In 1942, she married Benjamin
SCHACHTER, a University of Toronto
biochemist who was researching female sexual hormones, and graduated
the following year. That was followed by two years of postgraduate
training in dermatology at Columbia University in New York. Her
association with Women's College Hospital began in 1946, and
in 1961 she was appointed associate professor in the University
of Toronto's faculty of medicine.
She challenged tradition, her grand_son Jonathan, 23, eulogized
at her funeral. One of her patients, a nun, had developed a scalp
condition from her veil, so in 1959, she wrote the Pope to complain
about the dress code for nuns. "Boba got a response, though not
from the Pope directly, granting permission for the nun to dress
appropriately to cure her condition." A few years later, Jonathan
added, the dress code for nuns was relaxed amid other reforms
of the Second Vatican Council. "She was by no means an ordinary
grandmother, nor an ordinary Jew or woman for that matter, but
she was a fiercely driven person who could do whatever she wanted."
That didn't mean she was hard. Health care, poverty and the disparity
between rich and poor were her greatest concerns, and her family
her greatest love (the names of her children and grandchildren
are on page one of a 24-page curriculum vitae).
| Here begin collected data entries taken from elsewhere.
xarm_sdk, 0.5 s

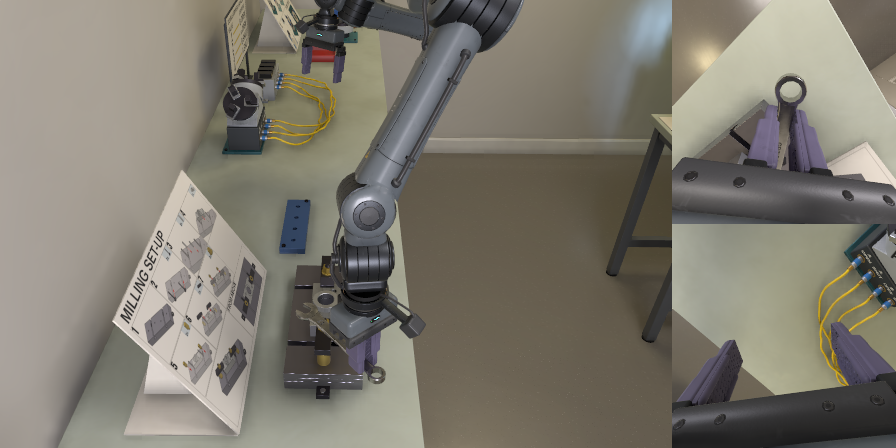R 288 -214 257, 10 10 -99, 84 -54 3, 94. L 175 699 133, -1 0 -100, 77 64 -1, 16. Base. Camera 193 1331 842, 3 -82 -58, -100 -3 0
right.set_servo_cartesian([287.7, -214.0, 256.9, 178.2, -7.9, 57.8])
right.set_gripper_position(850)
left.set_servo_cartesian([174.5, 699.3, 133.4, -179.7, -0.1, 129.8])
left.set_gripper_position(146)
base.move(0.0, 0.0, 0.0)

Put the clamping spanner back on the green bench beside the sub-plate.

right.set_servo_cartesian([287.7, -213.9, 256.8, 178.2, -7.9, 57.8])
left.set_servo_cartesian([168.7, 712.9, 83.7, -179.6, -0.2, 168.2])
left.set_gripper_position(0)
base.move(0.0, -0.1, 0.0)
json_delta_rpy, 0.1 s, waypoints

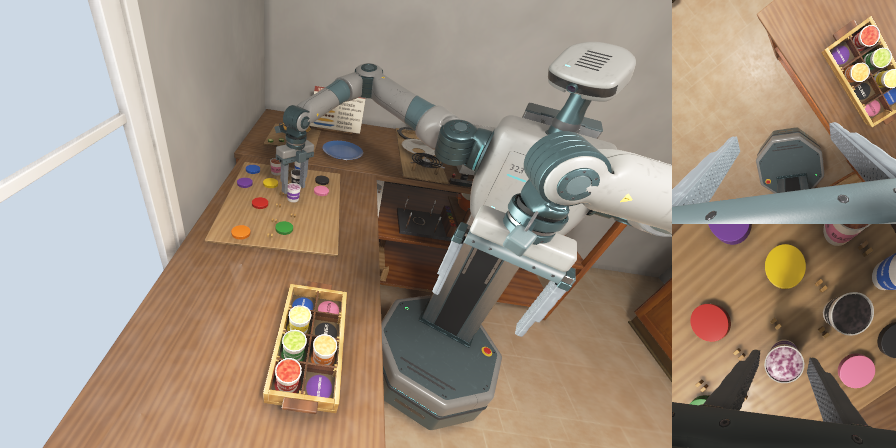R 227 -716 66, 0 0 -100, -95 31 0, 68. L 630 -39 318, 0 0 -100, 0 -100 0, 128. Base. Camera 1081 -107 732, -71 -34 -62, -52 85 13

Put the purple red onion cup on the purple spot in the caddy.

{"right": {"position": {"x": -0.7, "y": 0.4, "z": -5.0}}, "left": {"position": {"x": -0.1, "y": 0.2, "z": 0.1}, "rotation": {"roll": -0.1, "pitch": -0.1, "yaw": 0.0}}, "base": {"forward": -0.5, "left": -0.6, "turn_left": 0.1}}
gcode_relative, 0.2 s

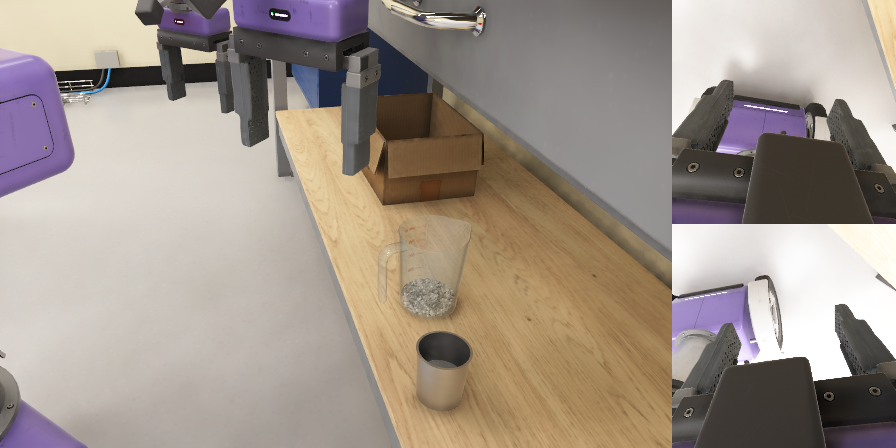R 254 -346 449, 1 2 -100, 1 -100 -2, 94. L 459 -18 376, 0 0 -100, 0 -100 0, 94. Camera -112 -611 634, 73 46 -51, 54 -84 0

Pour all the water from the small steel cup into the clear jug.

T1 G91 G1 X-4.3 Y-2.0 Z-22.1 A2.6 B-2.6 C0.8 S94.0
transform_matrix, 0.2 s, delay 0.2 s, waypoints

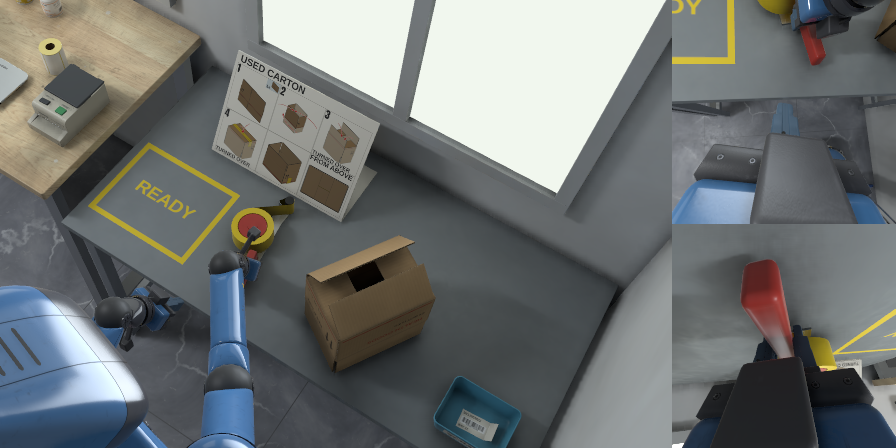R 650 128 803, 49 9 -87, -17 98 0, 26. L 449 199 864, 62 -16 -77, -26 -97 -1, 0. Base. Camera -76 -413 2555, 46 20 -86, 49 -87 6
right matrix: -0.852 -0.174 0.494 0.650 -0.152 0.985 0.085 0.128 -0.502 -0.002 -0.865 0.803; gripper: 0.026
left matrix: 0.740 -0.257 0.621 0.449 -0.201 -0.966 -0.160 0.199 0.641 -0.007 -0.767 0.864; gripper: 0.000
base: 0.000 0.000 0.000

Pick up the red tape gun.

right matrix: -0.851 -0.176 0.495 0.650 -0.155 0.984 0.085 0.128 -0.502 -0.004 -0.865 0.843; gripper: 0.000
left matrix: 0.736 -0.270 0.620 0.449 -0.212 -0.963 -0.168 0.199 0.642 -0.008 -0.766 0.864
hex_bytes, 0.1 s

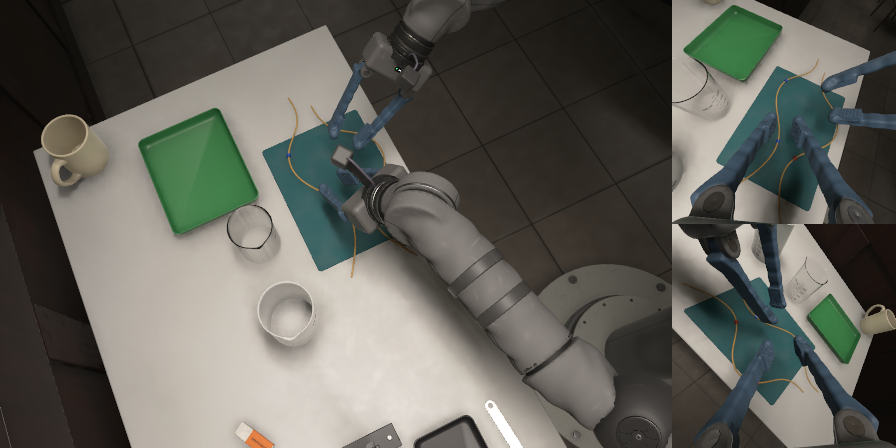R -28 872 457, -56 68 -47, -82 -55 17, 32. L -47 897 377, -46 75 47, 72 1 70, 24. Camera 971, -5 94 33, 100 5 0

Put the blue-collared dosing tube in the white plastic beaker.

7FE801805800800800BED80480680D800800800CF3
"I learned so much from how she practised, how she handled patients
[and] got to know them all exceedingly well," said Doctor Vera
PRICE,
who'd been a teenaged patient of Doctor
SCHACHTER's, and later shared
her practice.
"To this day I insist that all my residents and fellows get to
know who they're treating. You have to know how to relate to
them… I certainly got this from her," added Doctor
PRICE, who now
teaches medicine at the University of California in San Francisco.
"[Patients] knew she loved them. She could be very strict and
not mince her words, but the tremendous caring was there."
Among her many honours were the 1994 Award of Merit from the
Federation of Medical Women of Canada, a 1995 award from the
Women's Dermatologic Society, and in 1998, induction into the
Order of Canada.
She retired several times, beginning in 1985, and stepped down
from teaching when she reached 65. "No problem," she pronounced
in 1995. "I just haven't accepted any salary for teaching the
past 11 years."
Asked once about the best advice she ever received, she replied:
"Don't take no for an answer - and I have passed it on to many
people."
Ricky Kanee
SCHACHTER was born in Melville, Saskatchewan., on
December 23, 1918. She died in Toronto on July 1, 2007. She was
88. Her husband, Benjamin
SCHACHTER, died in 2001. She is survived
by her children, Doctor Daniel
SCHACHTER and Bonnie
DRUXERMAN.
She
also leaves grandchildren Reva, Jonathan, Jesse and Cobi.